Good Gut Bacteria Boosts Immunity
You've probably heard me herald the importance of good gut bacteria endlessly when it comes to skin disease! Well, it's just as vital when it comes to taking general care of our immune system and preventing viral infections such as COVID.
Our gut is our digestive tract. It runs from our mouth down to our bottom. Seventy percent of our immune system resides in our gut, so it's an important factor when it comes to immunity. Trillions of bacteria exist in our digestive tract and if we can boost the good ones they will take good care of us in return.

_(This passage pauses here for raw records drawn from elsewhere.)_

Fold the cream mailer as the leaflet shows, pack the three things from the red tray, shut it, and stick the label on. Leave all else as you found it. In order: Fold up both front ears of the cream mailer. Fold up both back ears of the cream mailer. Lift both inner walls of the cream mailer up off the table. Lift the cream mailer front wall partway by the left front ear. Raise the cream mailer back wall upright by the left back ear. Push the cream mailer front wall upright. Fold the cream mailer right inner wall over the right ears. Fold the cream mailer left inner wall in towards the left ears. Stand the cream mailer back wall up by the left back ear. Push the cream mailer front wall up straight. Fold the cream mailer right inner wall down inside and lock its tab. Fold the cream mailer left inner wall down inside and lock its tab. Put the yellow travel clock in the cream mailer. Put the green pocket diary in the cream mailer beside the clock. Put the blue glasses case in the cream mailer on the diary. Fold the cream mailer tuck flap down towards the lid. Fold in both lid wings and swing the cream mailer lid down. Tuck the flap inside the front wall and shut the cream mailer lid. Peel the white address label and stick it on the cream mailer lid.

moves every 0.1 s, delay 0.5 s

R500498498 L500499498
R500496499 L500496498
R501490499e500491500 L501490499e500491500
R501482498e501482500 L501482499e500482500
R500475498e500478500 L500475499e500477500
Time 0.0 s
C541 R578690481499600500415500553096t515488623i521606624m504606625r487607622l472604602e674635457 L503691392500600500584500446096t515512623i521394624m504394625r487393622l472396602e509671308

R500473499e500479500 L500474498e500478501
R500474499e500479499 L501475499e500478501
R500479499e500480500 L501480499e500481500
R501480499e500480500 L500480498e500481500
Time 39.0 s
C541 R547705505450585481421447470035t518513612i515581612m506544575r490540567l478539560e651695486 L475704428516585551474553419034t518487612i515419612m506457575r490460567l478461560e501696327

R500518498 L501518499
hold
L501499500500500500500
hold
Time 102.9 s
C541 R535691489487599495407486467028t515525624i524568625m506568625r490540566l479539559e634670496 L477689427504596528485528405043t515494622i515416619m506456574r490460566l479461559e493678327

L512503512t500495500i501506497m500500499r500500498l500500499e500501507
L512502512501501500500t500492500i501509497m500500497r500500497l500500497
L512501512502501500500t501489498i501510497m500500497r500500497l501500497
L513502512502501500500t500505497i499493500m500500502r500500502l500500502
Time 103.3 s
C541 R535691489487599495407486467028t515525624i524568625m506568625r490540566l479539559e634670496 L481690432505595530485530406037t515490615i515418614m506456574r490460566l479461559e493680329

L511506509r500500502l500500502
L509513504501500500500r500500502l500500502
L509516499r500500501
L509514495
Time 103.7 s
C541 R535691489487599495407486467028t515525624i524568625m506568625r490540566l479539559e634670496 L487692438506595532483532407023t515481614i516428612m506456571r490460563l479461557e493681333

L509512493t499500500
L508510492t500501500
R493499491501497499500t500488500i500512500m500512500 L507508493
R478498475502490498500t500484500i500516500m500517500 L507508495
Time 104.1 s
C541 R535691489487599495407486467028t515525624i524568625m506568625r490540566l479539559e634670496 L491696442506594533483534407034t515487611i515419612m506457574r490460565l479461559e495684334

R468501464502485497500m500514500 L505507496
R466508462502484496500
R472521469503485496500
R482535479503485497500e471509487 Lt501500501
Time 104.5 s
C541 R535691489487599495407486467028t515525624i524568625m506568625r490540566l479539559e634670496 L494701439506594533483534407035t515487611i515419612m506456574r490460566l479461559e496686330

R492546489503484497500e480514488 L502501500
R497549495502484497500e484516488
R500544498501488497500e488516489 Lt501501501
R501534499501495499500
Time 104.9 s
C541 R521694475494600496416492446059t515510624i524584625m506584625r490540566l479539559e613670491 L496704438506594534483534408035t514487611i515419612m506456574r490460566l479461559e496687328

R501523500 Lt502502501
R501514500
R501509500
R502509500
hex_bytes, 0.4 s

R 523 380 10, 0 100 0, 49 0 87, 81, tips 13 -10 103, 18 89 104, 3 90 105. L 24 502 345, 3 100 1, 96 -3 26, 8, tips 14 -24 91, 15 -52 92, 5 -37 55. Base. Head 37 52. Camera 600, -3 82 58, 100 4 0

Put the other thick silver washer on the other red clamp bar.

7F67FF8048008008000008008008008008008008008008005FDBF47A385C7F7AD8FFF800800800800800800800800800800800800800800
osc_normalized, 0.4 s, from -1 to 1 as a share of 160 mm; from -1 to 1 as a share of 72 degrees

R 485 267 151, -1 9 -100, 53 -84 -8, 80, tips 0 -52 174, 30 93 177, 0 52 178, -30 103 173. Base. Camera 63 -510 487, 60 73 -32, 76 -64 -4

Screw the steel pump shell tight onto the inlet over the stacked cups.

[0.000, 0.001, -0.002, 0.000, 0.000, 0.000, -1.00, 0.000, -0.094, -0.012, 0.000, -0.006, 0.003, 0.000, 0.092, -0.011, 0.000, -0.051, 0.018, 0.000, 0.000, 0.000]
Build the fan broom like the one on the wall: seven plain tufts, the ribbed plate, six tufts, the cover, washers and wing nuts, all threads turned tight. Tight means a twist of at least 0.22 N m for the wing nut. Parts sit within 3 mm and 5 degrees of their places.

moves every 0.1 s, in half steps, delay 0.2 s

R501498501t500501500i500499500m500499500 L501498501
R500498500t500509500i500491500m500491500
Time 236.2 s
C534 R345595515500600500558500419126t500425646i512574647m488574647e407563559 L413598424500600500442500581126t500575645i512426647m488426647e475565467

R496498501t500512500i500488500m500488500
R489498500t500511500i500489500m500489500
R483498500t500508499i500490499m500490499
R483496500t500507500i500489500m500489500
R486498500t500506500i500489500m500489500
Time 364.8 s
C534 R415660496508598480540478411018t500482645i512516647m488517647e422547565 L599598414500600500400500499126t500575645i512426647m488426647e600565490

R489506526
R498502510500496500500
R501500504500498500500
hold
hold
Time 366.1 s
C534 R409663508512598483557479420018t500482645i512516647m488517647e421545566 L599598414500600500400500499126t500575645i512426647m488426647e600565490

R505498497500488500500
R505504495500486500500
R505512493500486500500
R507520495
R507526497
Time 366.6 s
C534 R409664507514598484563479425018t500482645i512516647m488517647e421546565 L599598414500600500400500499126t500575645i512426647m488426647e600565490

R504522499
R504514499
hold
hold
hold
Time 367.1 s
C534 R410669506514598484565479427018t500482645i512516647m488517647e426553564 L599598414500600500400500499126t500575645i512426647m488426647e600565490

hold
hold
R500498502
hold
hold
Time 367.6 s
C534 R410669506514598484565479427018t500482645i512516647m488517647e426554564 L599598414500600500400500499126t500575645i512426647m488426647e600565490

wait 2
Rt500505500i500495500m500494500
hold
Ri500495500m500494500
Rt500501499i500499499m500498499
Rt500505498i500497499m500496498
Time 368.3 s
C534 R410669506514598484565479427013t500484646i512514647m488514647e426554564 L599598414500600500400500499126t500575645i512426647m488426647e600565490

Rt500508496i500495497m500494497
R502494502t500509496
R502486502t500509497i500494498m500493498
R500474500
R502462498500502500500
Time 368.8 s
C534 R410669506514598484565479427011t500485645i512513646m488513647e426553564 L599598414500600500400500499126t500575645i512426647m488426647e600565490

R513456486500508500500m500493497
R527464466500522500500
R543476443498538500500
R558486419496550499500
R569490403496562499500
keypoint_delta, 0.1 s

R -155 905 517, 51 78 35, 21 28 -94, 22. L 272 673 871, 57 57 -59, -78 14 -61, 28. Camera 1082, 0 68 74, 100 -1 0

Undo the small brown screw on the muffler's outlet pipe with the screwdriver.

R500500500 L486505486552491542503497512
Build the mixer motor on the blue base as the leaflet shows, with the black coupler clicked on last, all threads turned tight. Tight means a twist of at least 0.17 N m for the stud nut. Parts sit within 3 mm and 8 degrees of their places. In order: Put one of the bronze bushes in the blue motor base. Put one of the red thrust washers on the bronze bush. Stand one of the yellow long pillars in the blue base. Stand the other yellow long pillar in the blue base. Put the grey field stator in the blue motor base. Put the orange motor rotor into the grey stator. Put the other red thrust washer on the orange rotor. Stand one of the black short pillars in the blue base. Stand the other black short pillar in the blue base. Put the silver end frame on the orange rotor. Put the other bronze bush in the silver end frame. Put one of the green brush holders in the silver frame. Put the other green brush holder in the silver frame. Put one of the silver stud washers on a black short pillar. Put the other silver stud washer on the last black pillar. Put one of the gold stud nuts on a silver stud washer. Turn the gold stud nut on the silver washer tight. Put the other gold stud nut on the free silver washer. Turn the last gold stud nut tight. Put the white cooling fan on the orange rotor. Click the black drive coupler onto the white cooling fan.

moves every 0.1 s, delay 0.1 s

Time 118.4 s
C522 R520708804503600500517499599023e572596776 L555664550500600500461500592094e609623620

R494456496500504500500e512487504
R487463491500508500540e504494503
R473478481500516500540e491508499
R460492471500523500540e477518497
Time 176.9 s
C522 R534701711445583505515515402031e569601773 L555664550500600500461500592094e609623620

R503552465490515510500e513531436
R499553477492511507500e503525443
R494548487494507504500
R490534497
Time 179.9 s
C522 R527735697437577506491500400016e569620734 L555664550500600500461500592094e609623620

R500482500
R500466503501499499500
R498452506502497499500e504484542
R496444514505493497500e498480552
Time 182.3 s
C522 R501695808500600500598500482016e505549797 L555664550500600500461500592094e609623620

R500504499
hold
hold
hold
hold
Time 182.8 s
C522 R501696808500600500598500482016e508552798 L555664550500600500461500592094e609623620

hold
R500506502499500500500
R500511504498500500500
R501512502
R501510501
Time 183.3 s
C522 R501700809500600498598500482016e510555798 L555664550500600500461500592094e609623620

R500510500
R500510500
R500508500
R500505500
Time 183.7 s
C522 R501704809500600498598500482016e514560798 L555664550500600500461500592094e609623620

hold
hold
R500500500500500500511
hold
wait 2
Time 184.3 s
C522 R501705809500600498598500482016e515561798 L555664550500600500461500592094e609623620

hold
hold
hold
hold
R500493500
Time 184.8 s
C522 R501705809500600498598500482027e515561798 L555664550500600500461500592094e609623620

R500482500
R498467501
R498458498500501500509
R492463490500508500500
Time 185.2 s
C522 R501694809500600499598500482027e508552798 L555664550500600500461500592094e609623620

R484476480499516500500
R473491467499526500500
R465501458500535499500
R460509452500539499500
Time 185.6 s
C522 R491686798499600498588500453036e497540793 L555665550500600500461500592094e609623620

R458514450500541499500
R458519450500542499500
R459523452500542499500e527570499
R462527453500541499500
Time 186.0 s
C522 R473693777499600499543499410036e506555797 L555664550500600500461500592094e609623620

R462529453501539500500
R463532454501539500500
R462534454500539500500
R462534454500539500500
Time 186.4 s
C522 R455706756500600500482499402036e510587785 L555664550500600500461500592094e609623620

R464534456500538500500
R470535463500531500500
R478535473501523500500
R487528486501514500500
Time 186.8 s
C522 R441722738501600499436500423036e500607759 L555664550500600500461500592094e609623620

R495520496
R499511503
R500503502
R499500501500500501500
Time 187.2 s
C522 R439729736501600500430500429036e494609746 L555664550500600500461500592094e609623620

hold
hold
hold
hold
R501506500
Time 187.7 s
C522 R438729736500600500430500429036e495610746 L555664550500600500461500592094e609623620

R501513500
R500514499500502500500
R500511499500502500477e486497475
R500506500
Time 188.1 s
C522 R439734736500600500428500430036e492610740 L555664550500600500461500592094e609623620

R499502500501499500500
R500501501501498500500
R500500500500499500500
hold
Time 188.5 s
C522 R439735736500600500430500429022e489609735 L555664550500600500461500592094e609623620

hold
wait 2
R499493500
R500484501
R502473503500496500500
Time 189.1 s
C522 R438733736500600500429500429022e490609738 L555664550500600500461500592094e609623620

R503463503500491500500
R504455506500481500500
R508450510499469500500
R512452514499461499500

Our gut bacteria forms a line of defence against harmful pathogens, but lots of things can disrupt this important barrier. Poor lifestyle choices, stress, antibiotics and other medication can all deplete the good stuff. However, evidence suggests that nourishing our gut with live, desirable bacteria through eating fermented foods or taking a good quality probiotic, contributes positively to maintenance of our important gastrointestinal barrier.
Should I Go Vegan to Prevent Covid?
Even before this research was published, the World Health Organization (WHO) already recommended we strengthen our immune systems during the pandemic. They suggest eating fresh, unprocessed foods, such as vegetables, legumes, and whole grains but according to the Centres of Disease Control and Prevention
If you've been thinking about switching to a more plant-based regime for a while, this might be the final nudge you need to take that extra step towards a vegan diet. As a vegan myself, I can only speak positively about the incredible impact a plant-based diet has had on my overall health.
Plant-based foods provide me with all the vitamins and nutrients I need. I have so much energy, my iron levels are great and most importantly I feel fantastic!
If you're a little overwhelmed at the prospect of going fully plant-based, it's still important to ensure you're getting plenty of plant-based foods such as vegetables, fruit, nuts and seeds at every meal. Slowly transitioning to a pescatarian diet could work well if you're not quite ready to dive in at the vegan deep end just yet. I'd recommend opting for wild caught, sustainable, low mercury fish wherever possible.
Every step you take towards including more plant-based ingredients in your meals each day is a positive one. There's plenty of work still to be done it seems to encourage the 'prevention over cure' principle, but research like this can only help encourage the world to become a healthier, kinder, more compassionate place.